The Student Group Union has two remaining vacancies on its executive committee that will be filled by the end of the week, according to SGU executive committee chair and performing arts representative Aman Shahi (COL ’13).
The position for the student government representative and the non-advisory board remain open. These new representatives will serve alongside nine other members of the committee until November.
“There is no set deadline for us to fill these positions,” Shahi said. “The way the vacancies have worked, we’ve really just been filling vacancies as they come about.”

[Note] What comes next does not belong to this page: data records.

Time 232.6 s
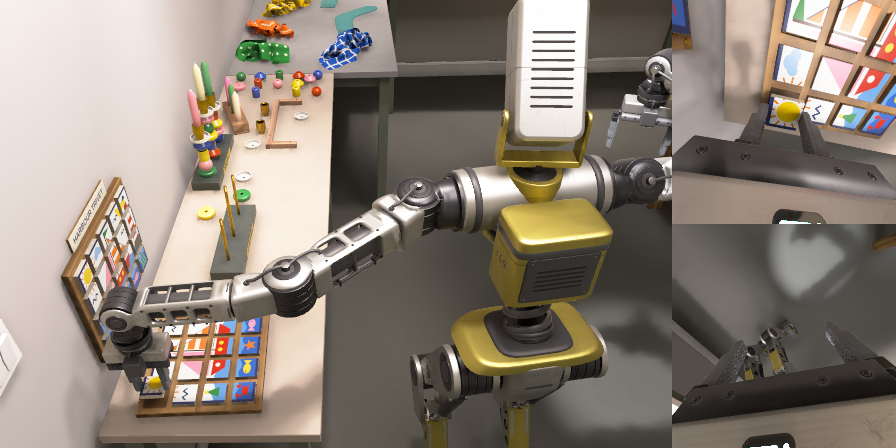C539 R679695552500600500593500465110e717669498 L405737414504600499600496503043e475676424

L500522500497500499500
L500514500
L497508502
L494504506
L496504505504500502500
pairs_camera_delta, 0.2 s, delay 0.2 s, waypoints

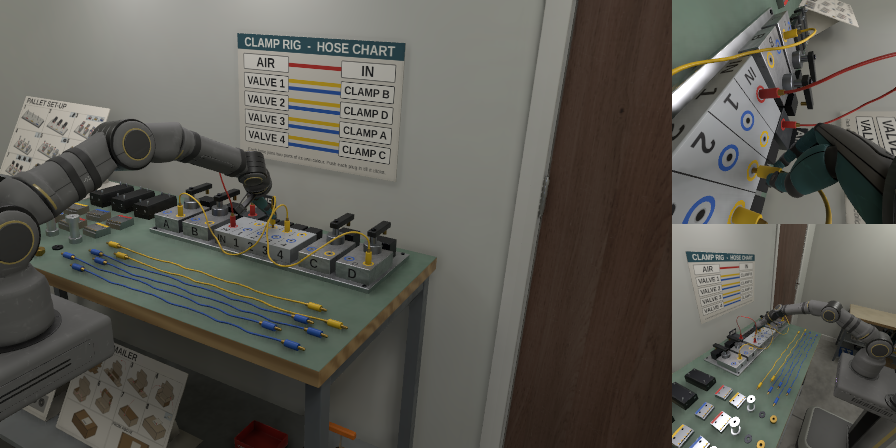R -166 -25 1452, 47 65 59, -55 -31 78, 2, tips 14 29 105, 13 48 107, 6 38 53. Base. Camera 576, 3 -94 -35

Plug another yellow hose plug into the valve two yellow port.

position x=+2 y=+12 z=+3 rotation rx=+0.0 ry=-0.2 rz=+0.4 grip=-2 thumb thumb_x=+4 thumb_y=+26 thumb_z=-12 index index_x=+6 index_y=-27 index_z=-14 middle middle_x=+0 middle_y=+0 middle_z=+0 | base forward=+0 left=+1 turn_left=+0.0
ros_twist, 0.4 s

Executive committee terms usually begin at the end of April and last throughout the summer and fall semesters. However, after the first SGU elections were held in February, the group did not hold an election in April. Because of the extended term, positions opened up as committee members left campus to go abroad.
The SGU was founded last year to provide student groups with a forum to collaborate and represent student organizations at Georgetown. The union currently is comprised of 76 member organizations.
“A lot of last semester was really just getting off the ground and establishing basic administrative practices,” Shahi said. “Since then, we’ve begun to build relationships with important organizations on campus like GUSA. At this point, as we have matured as an organization, we are really focusing on the work that we can actually get done.”
SGU members sought to differentiate the group from SAC.
“SGU is completely separate from SAC,” SGU executive board member and Media Representative Emily Coccia (COL ’15) wrote in an email. “We are a way for groups to connect with other groups that probably face similar problems and share similar concerns. Both SAC- and non-SAC-funded groups have joined the SGU. One analogy would be that we are to student groups as GUSA is to the student body.”
According to Shahi, the SGU’s goals for this year include organizing a second student group summit, implementing suggestions from the Student Life Report, providing more resources to student groups and working with the Georgetown Conversation, an online forum that encourages dialogue among students, faculty and administrators. But before these goals can be met, the union must firmly establish its presence on campus.
“I think accomplishments are kind of tough for us to define right now,” Shahi said. “Right now we are focusing on relevancy; we’re making sure that we are a part of the conversation, and we want to be able to provide student groups with services that they wouldn’t otherwise have.”
But Shahi is also hopeful for SGU’s first full year on campus.
“If you were to ask me the question ‘What has the SGU accomplished?’ a year from now,” he said, “I would want to have a list of concrete things, having been a functioning organization for a year. By that point, we will have a number of accomplishments under our belt.”